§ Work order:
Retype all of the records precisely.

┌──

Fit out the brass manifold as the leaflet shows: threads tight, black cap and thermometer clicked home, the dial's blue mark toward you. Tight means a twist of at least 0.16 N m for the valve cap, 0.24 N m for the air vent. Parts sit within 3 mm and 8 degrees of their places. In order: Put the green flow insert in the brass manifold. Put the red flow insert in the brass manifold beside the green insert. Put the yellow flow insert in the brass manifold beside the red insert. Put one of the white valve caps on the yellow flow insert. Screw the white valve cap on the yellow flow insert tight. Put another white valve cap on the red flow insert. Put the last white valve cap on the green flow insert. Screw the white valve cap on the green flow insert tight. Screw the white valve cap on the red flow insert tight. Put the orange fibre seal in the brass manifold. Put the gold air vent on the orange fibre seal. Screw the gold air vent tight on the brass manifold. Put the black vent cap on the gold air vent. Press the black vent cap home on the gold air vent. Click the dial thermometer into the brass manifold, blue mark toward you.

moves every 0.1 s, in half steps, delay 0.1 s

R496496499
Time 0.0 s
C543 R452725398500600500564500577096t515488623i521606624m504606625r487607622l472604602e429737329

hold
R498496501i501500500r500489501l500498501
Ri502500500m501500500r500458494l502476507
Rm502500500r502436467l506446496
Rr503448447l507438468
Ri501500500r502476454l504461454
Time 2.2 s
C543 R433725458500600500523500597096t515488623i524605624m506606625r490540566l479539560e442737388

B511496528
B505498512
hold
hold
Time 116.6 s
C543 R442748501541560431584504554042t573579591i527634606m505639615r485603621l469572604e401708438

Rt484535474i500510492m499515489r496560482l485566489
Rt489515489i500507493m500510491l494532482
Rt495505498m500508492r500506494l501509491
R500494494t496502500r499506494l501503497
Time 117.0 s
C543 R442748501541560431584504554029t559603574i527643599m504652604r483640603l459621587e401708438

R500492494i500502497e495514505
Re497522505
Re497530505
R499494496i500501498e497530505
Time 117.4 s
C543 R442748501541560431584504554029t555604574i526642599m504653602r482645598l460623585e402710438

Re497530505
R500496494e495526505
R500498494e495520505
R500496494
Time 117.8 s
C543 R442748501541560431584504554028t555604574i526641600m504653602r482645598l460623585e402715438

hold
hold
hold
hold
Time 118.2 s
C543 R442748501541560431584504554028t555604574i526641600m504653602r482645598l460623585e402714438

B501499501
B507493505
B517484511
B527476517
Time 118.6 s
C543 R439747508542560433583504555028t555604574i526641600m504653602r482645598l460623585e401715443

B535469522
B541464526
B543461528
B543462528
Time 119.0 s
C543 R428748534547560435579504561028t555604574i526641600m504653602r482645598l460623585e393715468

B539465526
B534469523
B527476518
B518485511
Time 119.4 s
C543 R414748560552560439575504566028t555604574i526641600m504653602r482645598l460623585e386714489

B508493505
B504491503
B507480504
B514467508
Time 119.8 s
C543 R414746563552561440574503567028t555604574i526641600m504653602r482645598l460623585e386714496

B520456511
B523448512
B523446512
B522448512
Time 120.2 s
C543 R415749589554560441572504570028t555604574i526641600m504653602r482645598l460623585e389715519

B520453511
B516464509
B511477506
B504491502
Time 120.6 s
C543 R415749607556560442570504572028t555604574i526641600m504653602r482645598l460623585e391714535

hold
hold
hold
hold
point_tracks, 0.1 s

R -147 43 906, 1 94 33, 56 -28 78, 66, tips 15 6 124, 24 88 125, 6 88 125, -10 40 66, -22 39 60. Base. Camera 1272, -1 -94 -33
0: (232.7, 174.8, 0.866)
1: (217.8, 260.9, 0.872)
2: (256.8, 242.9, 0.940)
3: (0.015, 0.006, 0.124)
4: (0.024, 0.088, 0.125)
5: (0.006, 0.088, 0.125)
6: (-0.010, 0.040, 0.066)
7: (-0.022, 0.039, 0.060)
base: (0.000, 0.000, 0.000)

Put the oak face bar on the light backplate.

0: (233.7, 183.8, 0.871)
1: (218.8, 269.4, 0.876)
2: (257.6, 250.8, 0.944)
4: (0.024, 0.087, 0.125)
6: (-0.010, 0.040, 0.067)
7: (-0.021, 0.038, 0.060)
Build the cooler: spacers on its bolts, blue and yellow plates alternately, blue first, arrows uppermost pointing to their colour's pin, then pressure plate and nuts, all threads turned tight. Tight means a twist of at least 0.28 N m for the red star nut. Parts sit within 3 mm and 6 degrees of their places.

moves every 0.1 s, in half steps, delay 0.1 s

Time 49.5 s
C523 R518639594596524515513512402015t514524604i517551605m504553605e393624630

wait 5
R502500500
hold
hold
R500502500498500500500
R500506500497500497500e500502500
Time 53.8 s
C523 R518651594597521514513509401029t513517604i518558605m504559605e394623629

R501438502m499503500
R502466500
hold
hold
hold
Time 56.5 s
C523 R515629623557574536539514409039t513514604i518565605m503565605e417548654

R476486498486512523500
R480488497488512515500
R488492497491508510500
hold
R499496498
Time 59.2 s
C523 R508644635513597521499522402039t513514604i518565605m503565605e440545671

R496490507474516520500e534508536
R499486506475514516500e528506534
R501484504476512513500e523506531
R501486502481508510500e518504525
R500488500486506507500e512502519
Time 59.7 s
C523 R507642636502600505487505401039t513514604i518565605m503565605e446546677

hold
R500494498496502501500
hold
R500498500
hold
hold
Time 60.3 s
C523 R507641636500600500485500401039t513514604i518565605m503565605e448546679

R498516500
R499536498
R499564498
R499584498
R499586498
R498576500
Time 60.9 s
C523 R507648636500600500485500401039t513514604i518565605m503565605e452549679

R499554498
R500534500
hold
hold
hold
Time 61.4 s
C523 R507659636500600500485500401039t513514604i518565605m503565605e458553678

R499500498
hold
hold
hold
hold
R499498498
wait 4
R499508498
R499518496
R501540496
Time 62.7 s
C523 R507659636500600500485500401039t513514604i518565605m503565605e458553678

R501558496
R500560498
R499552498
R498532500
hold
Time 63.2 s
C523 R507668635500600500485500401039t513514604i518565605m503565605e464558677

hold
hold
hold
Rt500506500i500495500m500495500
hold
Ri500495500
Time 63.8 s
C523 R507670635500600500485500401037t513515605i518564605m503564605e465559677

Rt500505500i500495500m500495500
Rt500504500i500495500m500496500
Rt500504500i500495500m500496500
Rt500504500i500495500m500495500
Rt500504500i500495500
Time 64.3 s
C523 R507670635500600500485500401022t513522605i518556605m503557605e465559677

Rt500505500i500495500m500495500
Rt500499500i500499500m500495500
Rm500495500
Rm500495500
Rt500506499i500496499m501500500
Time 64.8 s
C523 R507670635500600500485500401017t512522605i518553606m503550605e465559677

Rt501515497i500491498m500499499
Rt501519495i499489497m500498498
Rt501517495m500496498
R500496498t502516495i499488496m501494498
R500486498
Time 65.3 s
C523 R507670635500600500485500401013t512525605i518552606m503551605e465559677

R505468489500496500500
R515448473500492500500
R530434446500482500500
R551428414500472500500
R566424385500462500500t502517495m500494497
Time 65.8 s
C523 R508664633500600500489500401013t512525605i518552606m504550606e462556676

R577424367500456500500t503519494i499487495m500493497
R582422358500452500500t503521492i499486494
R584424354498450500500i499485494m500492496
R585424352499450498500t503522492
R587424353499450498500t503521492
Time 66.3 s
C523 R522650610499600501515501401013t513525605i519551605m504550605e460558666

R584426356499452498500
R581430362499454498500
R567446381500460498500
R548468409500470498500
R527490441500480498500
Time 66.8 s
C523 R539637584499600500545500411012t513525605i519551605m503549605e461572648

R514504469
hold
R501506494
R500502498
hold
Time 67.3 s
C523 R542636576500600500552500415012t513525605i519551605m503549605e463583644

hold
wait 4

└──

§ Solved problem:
Fit out the brass manifold as the leaflet shows: threads tight, black cap and thermometer clicked home, the dial's blue mark toward you. Tight means a twist of at least 0.16 N m for the valve cap, 0.24 N m for the air vent. Parts sit within 3 mm and 8 degrees of their places. In order: Put the green flow insert in the brass manifold. Put the red flow insert in the brass manifold beside the green insert. Put the yellow flow insert in the brass manifold beside the red insert. Put one of the white valve caps on the yellow flow insert. Screw the white valve cap on the yellow flow insert tight. Put another white valve cap on the red flow insert. Put the last white valve cap on the green flow insert. Screw the white valve cap on the green flow insert tight. Screw the white valve cap on the red flow insert tight. Put the orange fibre seal in the brass manifold. Put the gold air vent on the orange fibre seal. Screw the gold air vent tight on the brass manifold. Put the black vent cap on the gold air vent. Press the black vent cap home on the gold air vent. Click the dial thermometer into the brass manifold, blue mark toward you.

moves every 0.1 s, in half steps, delay 0.1 s

R496496499
Time 0.0 s
C543 R452725398500600500564500577096t515488623i521606624m504606625r487607622l472604602e429737329

hold
R498496501i501500500r500489501l500498501
Ri502500500m501500500r500458494l502476507
Rm502500500r502436467l506446496
Rr503448447l507438468
Ri501500500r502476454l504461454
Time 2.2 s
C543 R433725458500600500523500597096t515488623i524605624m506606625r490540566l479539560e442737388

B511496528
B505498512
hold
hold
Time 116.6 s
C543 R442748501541560431584504554042t573579591i527634606m505639615r485603621l469572604e401708438

Rt484535474i500510492m499515489r496560482l485566489
Rt489515489i500507493m500510491l494532482
Rt495505498m500508492r500506494l501509491
R500494494t496502500r499506494l501503497
Time 117.0 s
C543 R442748501541560431584504554029t559603574i527643599m504652604r483640603l459621587e401708438

R500492494i500502497e495514505
Re497522505
Re497530505
R499494496i500501498e497530505
Time 117.4 s
C543 R442748501541560431584504554029t555604574i526642599m504653602r482645598l460623585e402710438

Re497530505
R500496494e495526505
R500498494e495520505
R500496494
Time 117.8 s
C543 R442748501541560431584504554028t555604574i526641600m504653602r482645598l460623585e402715438

hold
hold
hold
hold
Time 118.2 s
C543 R442748501541560431584504554028t555604574i526641600m504653602r482645598l460623585e402714438

B501499501
B507493505
B517484511
B527476517
Time 118.6 s
C543 R439747508542560433583504555028t555604574i526641600m504653602r482645598l460623585e401715443

B535469522
B541464526
B543461528
B543462528
Time 119.0 s
C543 R428748534547560435579504561028t555604574i526641600m504653602r482645598l460623585e393715468

B539465526
B534469523
B527476518
B518485511
Time 119.4 s
C543 R414748560552560439575504566028t555604574i526641600m504653602r482645598l460623585e386714489

B508493505
B504491503
B507480504
B514467508
Time 119.8 s
C543 R414746563552561440574503567028t555604574i526641600m504653602r482645598l460623585e386714496

B520456511
B523448512
B523446512
B522448512
Time 120.2 s
C543 R415749589554560441572504570028t555604574i526641600m504653602r482645598l460623585e389715519

B520453511
B516464509
B511477506
B504491502
Time 120.6 s
C543 R415749607556560442570504572028t555604574i526641600m504653602r482645598l460623585e391714535

hold
hold
hold
hold
point_tracks, 0.1 s

R -147 43 906, 1 94 33, 56 -28 78, 66, tips 15 6 124, 24 88 125, 6 88 125, -10 40 66, -22 39 60. Base. Camera 1272, -1 -94 -33
0: (232.7, 174.8, 0.866)
1: (217.8, 260.9, 0.872)
2: (256.8, 242.9, 0.940)
3: (0.015, 0.006, 0.124)
4: (0.024, 0.088, 0.125)
5: (0.006, 0.088, 0.125)
6: (-0.010, 0.040, 0.066)
7: (-0.022, 0.039, 0.060)
base: (0.000, 0.000, 0.000)

Put the oak face bar on the light backplate.

0: (233.7, 183.8, 0.871)
1: (218.8, 269.4, 0.876)
2: (257.6, 250.8, 0.944)
4: (0.024, 0.087, 0.125)
6: (-0.010, 0.040, 0.067)
7: (-0.021, 0.038, 0.060)
Build the cooler: spacers on its bolts, blue and yellow plates alternately, blue first, arrows uppermost pointing to their colour's pin, then pressure plate and nuts, all threads turned tight. Tight means a twist of at least 0.28 N m for the red star nut. Parts sit within 3 mm and 6 degrees of their places.

moves every 0.1 s, in half steps, delay 0.1 s

Time 49.5 s
C523 R518639594596524515513512402015t514524604i517551605m504553605e393624630

wait 5
R502500500
hold
hold
R500502500498500500500
R500506500497500497500e500502500
Time 53.8 s
C523 R518651594597521514513509401029t513517604i518558605m504559605e394623629

R501438502m499503500
R502466500
hold
hold
hold
Time 56.5 s
C523 R515629623557574536539514409039t513514604i518565605m503565605e417548654

R476486498486512523500
R480488497488512515500
R488492497491508510500
hold
R499496498
Time 59.2 s
C523 R508644635513597521499522402039t513514604i518565605m503565605e440545671

R496490507474516520500e534508536
R499486506475514516500e528506534
R501484504476512513500e523506531
R501486502481508510500e518504525
R500488500486506507500e512502519
Time 59.7 s
C523 R507642636502600505487505401039t513514604i518565605m503565605e446546677

hold
R500494498496502501500
hold
R500498500
hold
hold
Time 60.3 s
C523 R507641636500600500485500401039t513514604i518565605m503565605e448546679

R498516500
R499536498
R499564498
R499584498
R499586498
R498576500
Time 60.9 s
C523 R507648636500600500485500401039t513514604i518565605m503565605e452549679

R499554498
R500534500
hold
hold
hold
Time 61.4 s
C523 R507659636500600500485500401039t513514604i518565605m503565605e458553678

R499500498
hold
hold
hold
hold
R499498498
wait 4
R499508498
R499518496
R501540496
Time 62.7 s
C523 R507659636500600500485500401039t513514604i518565605m503565605e458553678

R501558496
R500560498
R499552498
R498532500
hold
Time 63.2 s
C523 R507668635500600500485500401039t513514604i518565605m503565605e464558677

hold
hold
hold
Rt500506500i500495500m500495500
hold
Ri500495500
Time 63.8 s
C523 R507670635500600500485500401037t513515605i518564605m503564605e465559677

Rt500505500i500495500m500495500
Rt500504500i500495500m500496500
Rt500504500i500495500m500496500
Rt500504500i500495500m500495500
Rt500504500i500495500
Time 64.3 s
C523 R507670635500600500485500401022t513522605i518556605m503557605e465559677

Rt500505500i500495500m500495500
Rt500499500i500499500m500495500
Rm500495500
Rm500495500
Rt500506499i500496499m501500500
Time 64.8 s
C523 R507670635500600500485500401017t512522605i518553606m503550605e465559677

Rt501515497i500491498m500499499
Rt501519495i499489497m500498498
Rt501517495m500496498
R500496498t502516495i499488496m501494498
R500486498
Time 65.3 s
C523 R507670635500600500485500401013t512525605i518552606m503551605e465559677

R505468489500496500500
R515448473500492500500
R530434446500482500500
R551428414500472500500
R566424385500462500500t502517495m500494497
Time 65.8 s
C523 R508664633500600500489500401013t512525605i518552606m504550606e462556676

R577424367500456500500t503519494i499487495m500493497
R582422358500452500500t503521492i499486494
R584424354498450500500i499485494m500492496
R585424352499450498500t503522492
R587424353499450498500t503521492
Time 66.3 s
C523 R522650610499600501515501401013t513525605i519551605m504550605e460558666

R584426356499452498500
R581430362499454498500
R567446381500460498500
R548468409500470498500
R527490441500480498500
Time 66.8 s
C523 R539637584499600500545500411012t513525605i519551605m503549605e461572648

R514504469
hold
R501506494
R500502498
hold
Time 67.3 s
C523 R542636576500600500552500415012t513525605i519551605m503549605e463583644

hold
wait 4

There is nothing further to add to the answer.